It’s been a couple of weeks since we last checked out what’s going on in the markets and a lot has happened, but real estate agents can be thankful they’re not stock traders on a wild ride right now. The housing market just keeps humming along. Let’s find out what happened. But first, our top story.
The Big Story
The Federal Reserve met last week and kept short-term interest rates at or near zero in an effort to support the economy. The Fed made some subtle language changes, pointing to a slowdown in the recovery. Like many, the Fed is placing its bets on the vaccine and hoping the rollout can happen quickly in order to kickstart things.
Between that and continued buying of $40 billion worth of mortgage-backed securities (MBS), the actions of the Fed have helped support a favorable mortgage market. When we last wrote this report, rates were touching record lows. Although they bounced up later that week, they came back down and remain at very low levels, according to Freddie Mac.
If you’ve got a client who is sitting on the fence and otherwise ready to buy, but waiting on rates to dip, it’s hard to imagine them getting lower than they are right now. No one has a crystal ball, but with rates down this far, it can’t hurt to take advantage of the market.
Also feel free to tell any past clients who might be looking to refinance. There’s a real opportunity to save money, take advantage of existing equity or both.
Let’s run through what else happened in the last few weeks surrounding housing and everything we care about.
News You Can Use
Our friends at Econoday put together an analysis that aided in this portion of the report.1 Let’s jump in headfirst.

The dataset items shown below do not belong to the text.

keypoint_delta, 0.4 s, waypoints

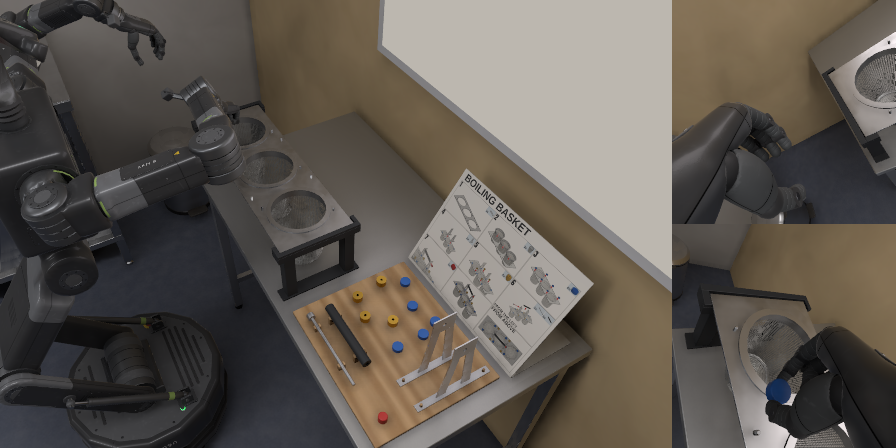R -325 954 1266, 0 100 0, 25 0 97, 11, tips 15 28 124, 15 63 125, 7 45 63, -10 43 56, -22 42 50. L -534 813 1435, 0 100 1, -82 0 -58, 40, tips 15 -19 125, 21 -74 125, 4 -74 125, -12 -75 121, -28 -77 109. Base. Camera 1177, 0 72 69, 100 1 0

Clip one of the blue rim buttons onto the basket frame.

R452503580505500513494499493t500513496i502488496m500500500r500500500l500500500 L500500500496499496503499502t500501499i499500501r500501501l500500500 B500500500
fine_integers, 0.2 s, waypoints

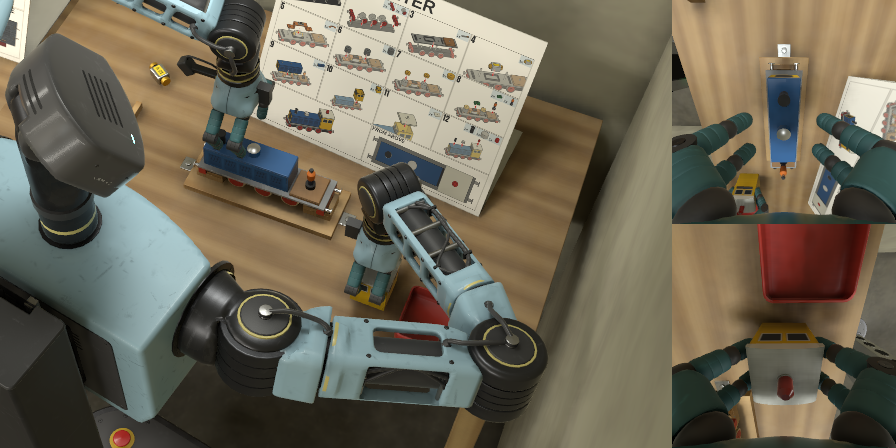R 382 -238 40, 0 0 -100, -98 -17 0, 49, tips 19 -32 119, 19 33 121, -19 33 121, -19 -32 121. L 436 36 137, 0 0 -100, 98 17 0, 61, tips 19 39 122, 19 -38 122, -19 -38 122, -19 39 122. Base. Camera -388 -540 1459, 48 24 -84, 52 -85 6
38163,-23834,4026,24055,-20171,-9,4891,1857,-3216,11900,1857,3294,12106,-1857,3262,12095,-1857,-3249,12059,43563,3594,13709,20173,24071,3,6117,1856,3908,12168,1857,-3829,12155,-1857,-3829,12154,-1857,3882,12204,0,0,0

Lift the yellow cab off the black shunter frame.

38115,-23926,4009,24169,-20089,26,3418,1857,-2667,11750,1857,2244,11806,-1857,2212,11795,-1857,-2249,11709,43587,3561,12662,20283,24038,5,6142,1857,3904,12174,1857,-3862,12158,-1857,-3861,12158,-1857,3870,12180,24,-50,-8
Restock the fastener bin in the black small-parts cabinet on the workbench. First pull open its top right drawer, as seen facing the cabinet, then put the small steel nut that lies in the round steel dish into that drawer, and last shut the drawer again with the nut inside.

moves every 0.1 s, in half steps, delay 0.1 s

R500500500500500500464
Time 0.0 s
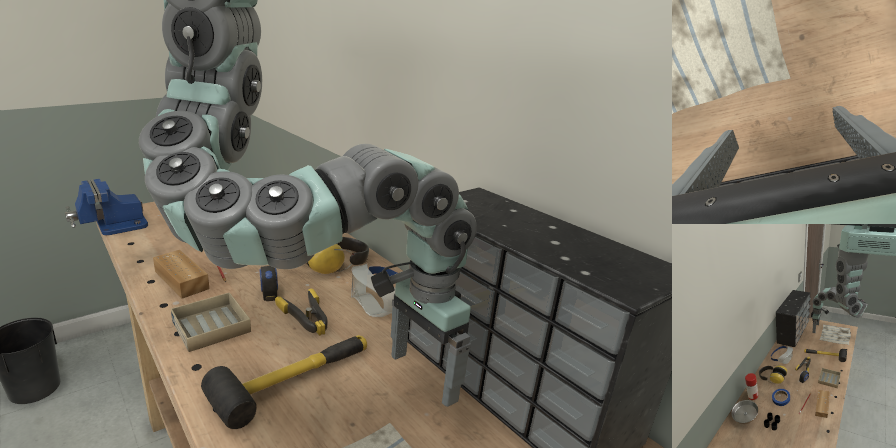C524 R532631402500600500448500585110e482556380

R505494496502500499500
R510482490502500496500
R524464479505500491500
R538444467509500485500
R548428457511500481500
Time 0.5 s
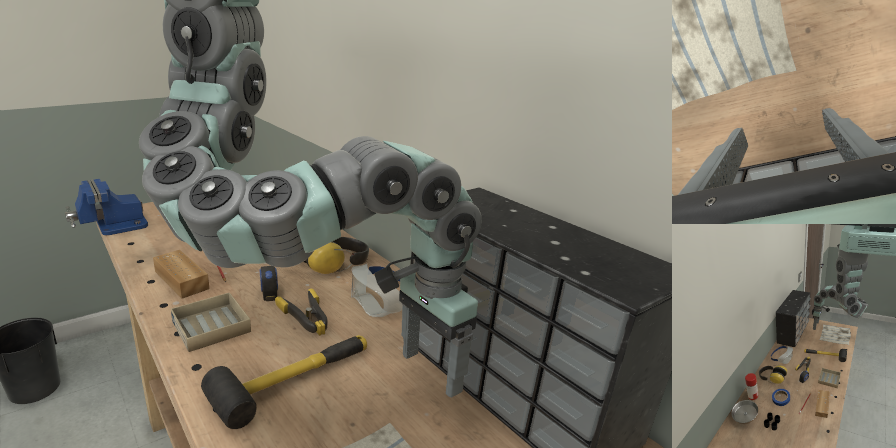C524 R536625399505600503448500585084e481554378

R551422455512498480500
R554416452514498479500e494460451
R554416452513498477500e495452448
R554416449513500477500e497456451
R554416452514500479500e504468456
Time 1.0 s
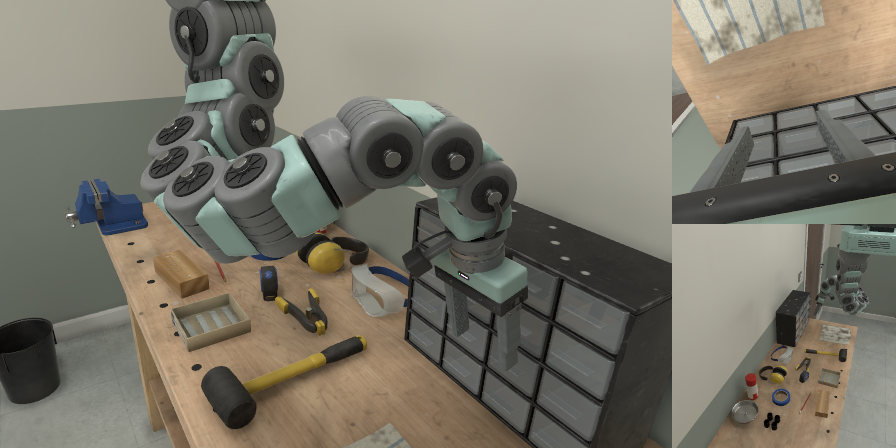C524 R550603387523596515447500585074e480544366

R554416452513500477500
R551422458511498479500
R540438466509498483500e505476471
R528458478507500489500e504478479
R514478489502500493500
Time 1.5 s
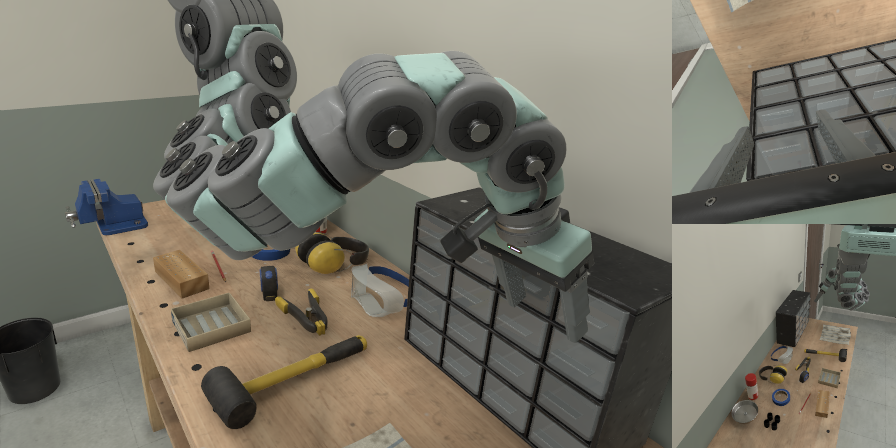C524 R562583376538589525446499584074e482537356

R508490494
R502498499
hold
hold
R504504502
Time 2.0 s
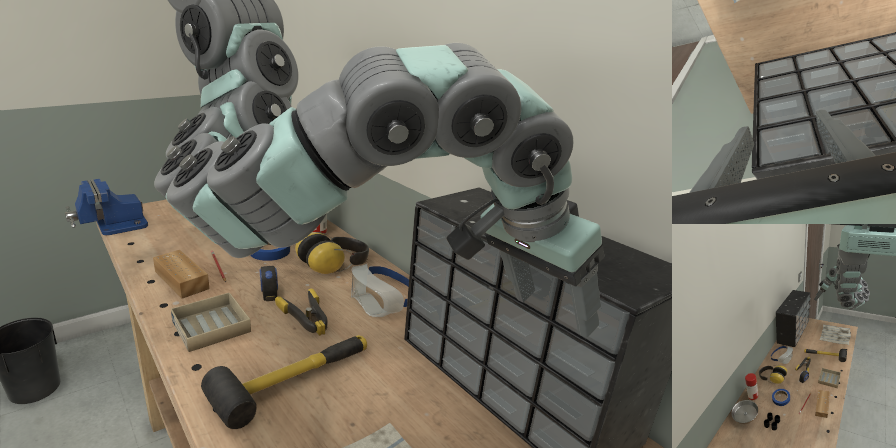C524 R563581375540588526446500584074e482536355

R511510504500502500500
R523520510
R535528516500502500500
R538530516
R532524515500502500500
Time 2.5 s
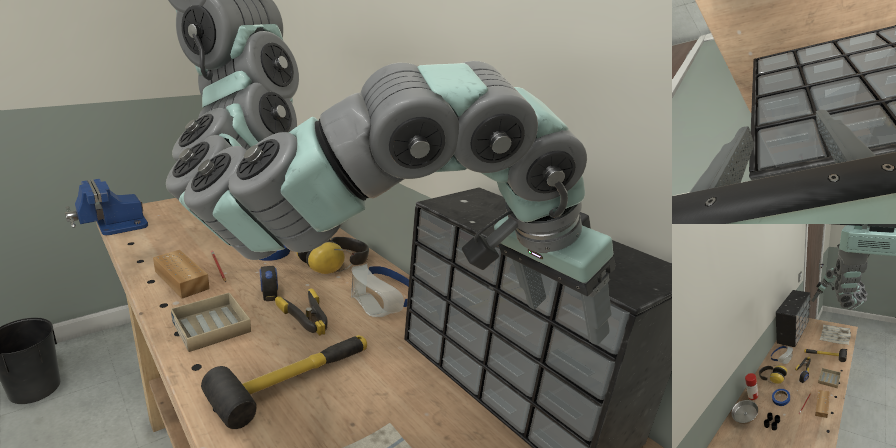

Consumer Price Index (CPI)
Consumer prices were up 0.4% for the month of December and they’ve risen 1.4% overall for the year. Meanwhile, when food and energy were taken out, prices were up just 0.1% and 1.6% since last December.
When it comes to the housing data we care about, the price of shelter was only up 0.1%, which was also the same figure for rent and the assumed rate if a homeowner had to rent a similar space.
Retail Sales
Although retail sales overall were quite dismal, down 0.7% and falling 1.4% when vehicles were excluded, it wasn’t all bad news.
Building materials sales were up 0.9%. This signals continued optimism in the housing market. That should be exciting for those of you who are hoping for more supply to hit the market, benefiting frustrated potential buyers.
Residential Construction
Residential construction is of interest to everyone reading this, but we’ll start with the completed construction to show immediate efforts to correct the market imbalance between builders and buyers in terms of shortage of supply.
Completed units last month were at a seasonally adjusted annual rate of 1.417 million, which is 2.8% higher than the 2019 rate. It’s also a 15.9% increase from November. Single-family completions were at 984,000, up 10.2%. Meanwhile, multifamily completions came in at 422,000.
Looking at the housing starts, these were 7% higher than 2019, finishing the year at 1.38 million roughly on a seasonally adjusted basis. There was a 5.8% uptick in starts from November so that on a seasonally adjusted basis, December’s numbers were 1.669 million. single-family starts were 1.338 million, up 12%. Meanwhile, the number of multifamily units was 312,000.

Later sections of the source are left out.